Yenser-Poetry Pamela Yenser was born in Alexandria VA, lived in Downey CA and Roswell NM, and was raised in Wichita, Kansas. She can remember her parents pointing up at a Roswell spaceship. She now lives in Albuquerque NM, near the neon of Route 66. She has poems in Antietam Review, ascent, Elysian Fields, Fugue, Massachusetts Review, Midwest Quarterly, Poetry Northwest, Shenandoah, and a number of anthologies and websites, including Kansas Poems and 150 Kansas Poems—soon to be a book.

Still Water
runs deep for those who have
been to the well, drunk,
or stood at the brink
to see their family
stone fall, and falling
never to sink.
If wishes were children
we wouldn’t cry for
what is spilt or raised—
in this case a bucket
of dried tears.
Now is your pail emptied
lately of its dead
weight, leaving you all
skin and bones
Now, when you let down
your long hair, it twists
like a rope.
First Sighting
–For Creig, who died in a fiery crash
on icy roads, 28 December 2008
Our dad flew me over litter lying
around unclaimed like lost children’s luggage,
all balloons and kites, the glitter garbage
of some foiled contraption or fool “flying
machine,” that famous accident splattered
throughout the Roswell Daily Record. Strange,
but true, my baby brother’s brain deranged
when it crashed and burned, his memory plastered
that night along the route Roswell’s “rat-pack”
drove like hell through: Hub Corn, Ragsdale, places
right out of Scariest Police Chases.
Their blood’s as black as tar, said Cactus Jack.

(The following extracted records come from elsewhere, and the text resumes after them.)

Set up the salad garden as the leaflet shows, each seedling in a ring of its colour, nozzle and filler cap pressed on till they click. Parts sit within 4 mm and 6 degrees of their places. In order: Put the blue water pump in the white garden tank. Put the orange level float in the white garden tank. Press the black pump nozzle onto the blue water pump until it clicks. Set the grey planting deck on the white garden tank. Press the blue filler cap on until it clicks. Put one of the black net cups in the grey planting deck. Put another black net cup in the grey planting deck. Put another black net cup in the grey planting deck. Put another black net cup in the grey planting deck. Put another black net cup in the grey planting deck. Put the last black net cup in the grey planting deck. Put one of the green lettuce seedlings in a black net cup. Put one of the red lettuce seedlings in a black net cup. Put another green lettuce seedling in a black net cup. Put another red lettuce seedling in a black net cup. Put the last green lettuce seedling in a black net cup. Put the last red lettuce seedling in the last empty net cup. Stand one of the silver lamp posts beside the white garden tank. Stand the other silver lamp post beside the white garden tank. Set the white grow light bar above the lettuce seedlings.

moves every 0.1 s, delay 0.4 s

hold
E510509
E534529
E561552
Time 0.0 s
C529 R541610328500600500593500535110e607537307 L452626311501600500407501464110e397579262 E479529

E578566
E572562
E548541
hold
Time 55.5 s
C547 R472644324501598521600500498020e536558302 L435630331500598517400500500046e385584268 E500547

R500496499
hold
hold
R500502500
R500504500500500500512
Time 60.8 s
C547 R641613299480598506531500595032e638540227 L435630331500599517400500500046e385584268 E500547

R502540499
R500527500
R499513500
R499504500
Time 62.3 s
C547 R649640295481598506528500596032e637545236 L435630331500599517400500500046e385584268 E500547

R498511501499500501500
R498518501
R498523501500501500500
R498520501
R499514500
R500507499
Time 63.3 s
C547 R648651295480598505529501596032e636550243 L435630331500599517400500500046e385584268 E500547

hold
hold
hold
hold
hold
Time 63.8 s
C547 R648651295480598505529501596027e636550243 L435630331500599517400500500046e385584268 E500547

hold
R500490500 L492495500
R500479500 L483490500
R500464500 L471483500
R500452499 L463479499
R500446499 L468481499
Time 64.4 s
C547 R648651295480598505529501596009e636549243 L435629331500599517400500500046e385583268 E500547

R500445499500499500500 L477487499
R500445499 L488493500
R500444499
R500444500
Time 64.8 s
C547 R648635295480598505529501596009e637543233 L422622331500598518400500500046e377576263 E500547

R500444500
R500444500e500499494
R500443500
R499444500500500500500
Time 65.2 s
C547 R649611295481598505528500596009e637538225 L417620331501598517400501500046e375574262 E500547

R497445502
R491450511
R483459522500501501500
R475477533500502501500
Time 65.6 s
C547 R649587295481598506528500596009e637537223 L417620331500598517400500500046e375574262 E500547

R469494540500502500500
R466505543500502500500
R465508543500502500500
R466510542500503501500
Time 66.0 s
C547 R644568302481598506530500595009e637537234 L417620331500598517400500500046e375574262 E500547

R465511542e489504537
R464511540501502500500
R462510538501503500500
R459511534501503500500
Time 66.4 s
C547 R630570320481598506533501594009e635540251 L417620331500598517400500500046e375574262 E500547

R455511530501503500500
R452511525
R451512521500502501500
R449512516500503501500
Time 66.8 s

The very thought carries me like a dream
from Albuquerque to that pillbox town
where you, my milk-faced moon, hung upside-down,
circuitous with eyes, return to beam
me up. I thought you were a shooting star
or weather balloon made of Kryptonite,
but the way you zoomed from then to tonight
makes me wonder now, brother, who you are.
Postpartum Poetica
They give a bad name to motherhood—
these bundles of joylessness, yearning
for more, twisting in their brushed cotton
gowns, turning, turning, and returning
lately, only to be forgotten.
Their failure to flourish sends a flood
of tears upon the mother who would
rather roust them out of her head
than trust their refusal to be good.
She finds herself sleepwalking from bed
to chair, postpartum place of mothers
worn to a nub—no, two!—from baring
her bosom to the little grubbers,
her twice-slit gown opening, sharing
herself with them, her own flesh and blood.
In New Mexico
hummingbirds hover, tasting
flowers with their straws.
We wait for no rain:
pale pink eyelashes,
mascara blue clouds.
Wild nights! Dustbowl days.
Cottonwoods torn limb from limb
haunt our xeriscape.
Like us, they rattle
dry bones against adobe
walls, settling down.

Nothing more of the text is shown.